Cinco minutos más tarde, su compañero la
avisó de que ese hombre estaba otra vez al
otro lado del teléfono.
—¿Rosa?
—Perdone. No volverá a pasar, lo prometo. Es
que estoy muy nerviosa.
—Mamá, ese hombre me ha pegado. Me duele
mucho —la voz de su hija sonó alta y clara.
Rosa se mordió el labio con fuerza para no
estallar. Tenía que mantener la calma. El
policía le hacía señas de que respirara
hondo.
—Esto es un aviso, el próximo será mucho
peor —la voz del hombre sonó fría, dura.
—Por favor, no le hagas daño. No volverá a
suceder, te lo prometo…, “mi señor”.
—Está bien, te daré otra oportunidad. Aún no
has contestado a la primera pregunta.
Ella respiró hondo.
—Mi marido nos dejó porque yo era tan
egoísta que no pensaba más que en mí y en mi
trabajo. Apenas tenía tiempo para mi hija y
mucho menos para él. Acabó conociendo a otra
y se fue.
Un silencio preocupante se mantuvo durante
unos segundos; luego, el hombre volvió a
hablar.
—Correcto. Sincera y clara. Bien, vamos por
la segunda. Esta es una adivinanza y te
dejaré un margen de error… digamos un fallo.
Ahí va: “Sobre la mesa me pusieron, a la
mitad me partieron, todo el mundo me sobó,
pero nadie fue capaz de comerme. ¿Qué soy?”.

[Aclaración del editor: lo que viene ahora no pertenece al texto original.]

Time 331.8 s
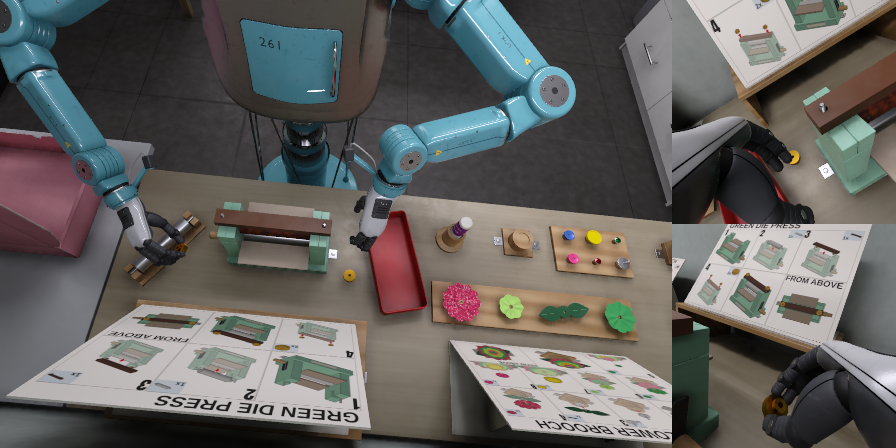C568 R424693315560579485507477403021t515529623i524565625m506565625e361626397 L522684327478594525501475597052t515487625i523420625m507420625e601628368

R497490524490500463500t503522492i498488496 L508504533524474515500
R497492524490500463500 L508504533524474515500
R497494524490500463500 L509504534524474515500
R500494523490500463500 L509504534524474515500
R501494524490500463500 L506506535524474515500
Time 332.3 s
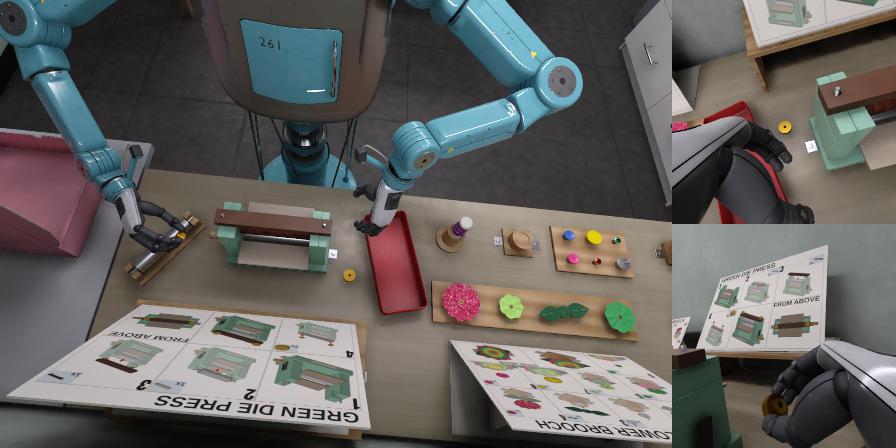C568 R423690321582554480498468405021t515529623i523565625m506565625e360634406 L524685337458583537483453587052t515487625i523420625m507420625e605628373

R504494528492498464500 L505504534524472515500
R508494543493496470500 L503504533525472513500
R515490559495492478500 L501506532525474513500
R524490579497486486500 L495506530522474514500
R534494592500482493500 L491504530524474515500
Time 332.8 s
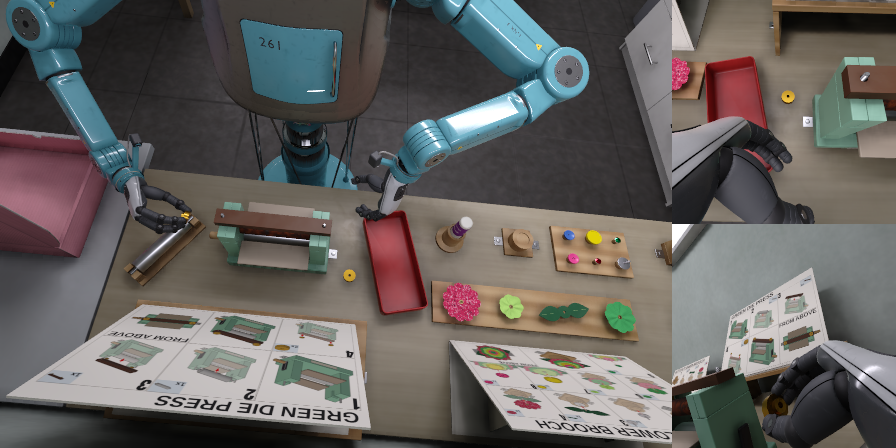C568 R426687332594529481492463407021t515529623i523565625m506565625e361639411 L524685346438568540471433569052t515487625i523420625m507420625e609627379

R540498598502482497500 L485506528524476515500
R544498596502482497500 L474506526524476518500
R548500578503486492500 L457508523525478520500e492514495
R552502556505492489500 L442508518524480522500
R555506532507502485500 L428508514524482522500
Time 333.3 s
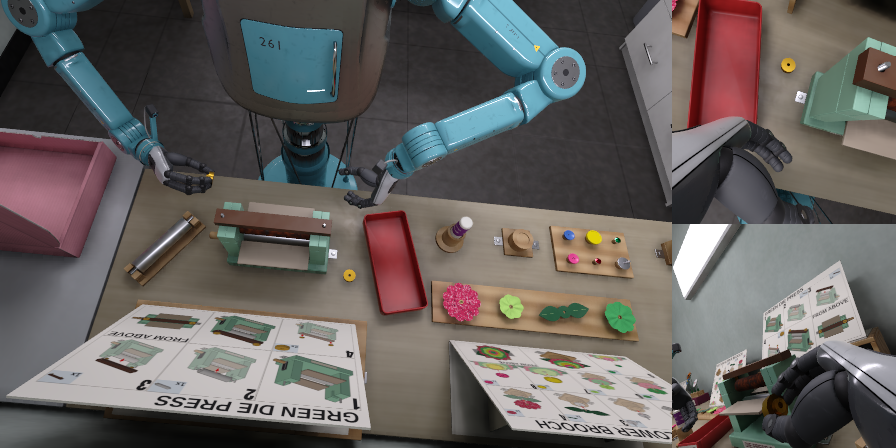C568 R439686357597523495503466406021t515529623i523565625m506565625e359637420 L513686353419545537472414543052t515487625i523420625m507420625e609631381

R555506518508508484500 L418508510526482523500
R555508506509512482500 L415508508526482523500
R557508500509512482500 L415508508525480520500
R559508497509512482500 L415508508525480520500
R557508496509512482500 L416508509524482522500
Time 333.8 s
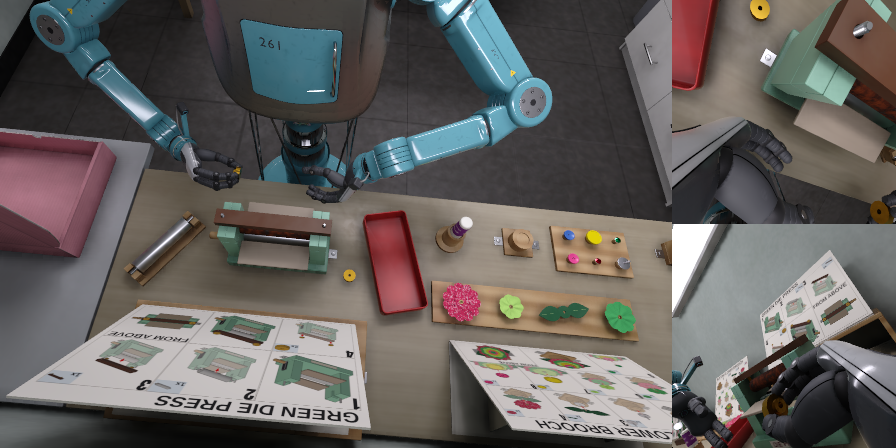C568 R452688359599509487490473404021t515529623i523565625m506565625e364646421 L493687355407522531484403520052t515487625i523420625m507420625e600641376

—Espera, repite, por favor. No me has dado
tiempo a oírlo todo.
—“Sobre la mesa me pusieron, a la mitad me
partieron, todo el mundo me sobó, pero nadie
fue capaz de comerme”. Tienes cinco minutos
para dar la respuesta correcta o tu hija
perderá dos dedos de su mano derecha.
Volveré a llamar. |
Rosa se tapó la boca mientras las lágrimas
volvían a aparecer en sus ojos. Ese hombre
era un auténtico demente. Intentó
concentrarse mientras su compañero y los dos
policías hacían lo mismo.
—Ideas… ideas, por favor —gritó
desesperada—. Tengo cinco minutos.
—Una barra de pan —apuntó su compañero muy
convencido.
—Sí —afirmó el otro policía.
—No —respondió la mujer policía—. El pan se
puede comer y dijo que nadie fue capaz de
comerme. Tiene que ser un mantel. Se dobla,
se soba, se pone sobre la mesa… Un mantel,
sin duda.
—Es verdad —dijeron los tres.
El teléfono volvió a sonar y Rosa contestó
en cuanto oyó su voz.
—Un mantel.
—No. Tienes otra oportunidad o tu hija
perderá dos dedos.
—¡Por Dios! —gritó angustiada—. No, por
favor. No lo hagas.
—Queda un minuto —respondió el hombre muy
tranquilo.
Ella miró para los demás en busca de otra
idea, pero todos se miraban desconcertados.
—Una baraja… una baraja —afirmó su compañero
de repente.
Rosa miró para ellos y, en vista de que
nadie tenía otra respuesta, lo dijo.
—Una baraja.
Un silencio largo y angustioso se mantuvo
durante unos instantes. Rosa temblaba ante
la idea de que ese hombre pudiera cumplir su
promesa.
—Correcto —respondió, por fin—. Bien,
preciosa. No sé si has tenido ayuda, tal vez
de tu compañero de sonido, pero habéis
acertado. Tu hija seguirá teniendo los diez
dedos.
—Por favor, déjala marchar. Haré lo que
quieras, lo que quieras —Rosa ya no podía
más—. Por favor, sólo es una niña.
—Última pregunta. Si la contestas, dejaré
que viva. Me marcharé y te diré dónde está.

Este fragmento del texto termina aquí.